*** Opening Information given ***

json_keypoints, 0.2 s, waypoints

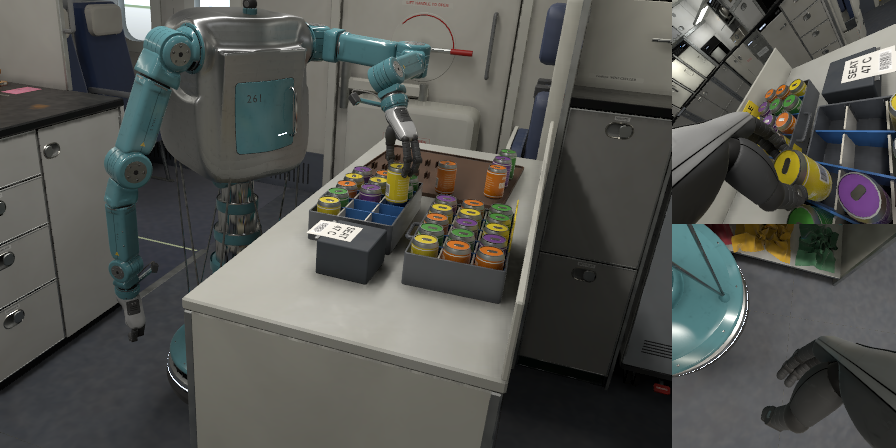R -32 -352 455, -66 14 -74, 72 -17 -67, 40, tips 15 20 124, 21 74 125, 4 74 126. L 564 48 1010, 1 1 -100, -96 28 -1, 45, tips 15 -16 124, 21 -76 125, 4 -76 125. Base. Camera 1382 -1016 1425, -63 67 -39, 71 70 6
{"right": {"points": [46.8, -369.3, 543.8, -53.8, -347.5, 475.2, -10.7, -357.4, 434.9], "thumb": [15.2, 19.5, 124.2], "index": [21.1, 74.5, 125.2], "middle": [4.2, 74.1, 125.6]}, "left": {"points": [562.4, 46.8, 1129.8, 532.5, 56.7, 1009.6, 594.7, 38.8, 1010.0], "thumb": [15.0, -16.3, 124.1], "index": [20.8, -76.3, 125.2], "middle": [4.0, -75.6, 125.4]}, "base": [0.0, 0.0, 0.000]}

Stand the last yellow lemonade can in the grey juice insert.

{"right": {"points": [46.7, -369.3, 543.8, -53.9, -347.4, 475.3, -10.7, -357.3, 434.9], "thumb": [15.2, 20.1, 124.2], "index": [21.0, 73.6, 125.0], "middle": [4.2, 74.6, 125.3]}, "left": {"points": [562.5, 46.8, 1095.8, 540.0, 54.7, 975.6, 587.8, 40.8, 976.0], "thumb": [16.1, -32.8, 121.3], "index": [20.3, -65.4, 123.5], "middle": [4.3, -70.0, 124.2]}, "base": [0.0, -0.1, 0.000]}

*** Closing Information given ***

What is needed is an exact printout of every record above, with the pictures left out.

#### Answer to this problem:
json_keypoints, 0.2 s, waypoints

R -32 -352 455, -66 14 -74, 72 -17 -67, 40, tips 15 20 124, 21 74 125, 4 74 126. L 564 48 1010, 1 1 -100, -96 28 -1, 45, tips 15 -16 124, 21 -76 125, 4 -76 125. Base. Camera 1382 -1016 1425, -63 67 -39, 71 70 6
{"right": {"points": [46.8, -369.3, 543.8, -53.8, -347.5, 475.2, -10.7, -357.4, 434.9], "thumb": [15.2, 19.5, 124.2], "index": [21.1, 74.5, 125.2], "middle": [4.2, 74.1, 125.6]}, "left": {"points": [562.4, 46.8, 1129.8, 532.5, 56.7, 1009.6, 594.7, 38.8, 1010.0], "thumb": [15.0, -16.3, 124.1], "index": [20.8, -76.3, 125.2], "middle": [4.0, -75.6, 125.4]}, "base": [0.0, 0.0, 0.000]}

Stand the last yellow lemonade can in the grey juice insert.

{"right": {"points": [46.7, -369.3, 543.8, -53.9, -347.4, 475.3, -10.7, -357.3, 434.9], "thumb": [15.2, 20.1, 124.2], "index": [21.0, 73.6, 125.0], "middle": [4.2, 74.6, 125.3]}, "left": {"points": [562.5, 46.8, 1095.8, 540.0, 54.7, 975.6, 587.8, 40.8, 976.0], "thumb": [16.1, -32.8, 121.3], "index": [20.3, -65.4, 123.5], "middle": [4.3, -70.0, 124.2]}, "base": [0.0, -0.1, 0.000]}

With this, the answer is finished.